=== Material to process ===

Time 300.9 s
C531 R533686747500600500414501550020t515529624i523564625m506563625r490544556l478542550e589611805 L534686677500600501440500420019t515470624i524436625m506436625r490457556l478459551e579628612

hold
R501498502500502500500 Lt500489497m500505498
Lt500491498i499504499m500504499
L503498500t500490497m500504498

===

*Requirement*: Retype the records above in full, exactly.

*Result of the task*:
Time 300.9 s
C531 R533686747500600500414501550020t515529624i523564625m506563625r490544556l478542550e589611805 L534686677500600501440500420019t515470624i524436625m506436625r490457556l478459551e579628612

hold
R501498502500502500500 Lt500489497m500505498
Lt500491498i499504499m500504499
L503498500t500490497m500504498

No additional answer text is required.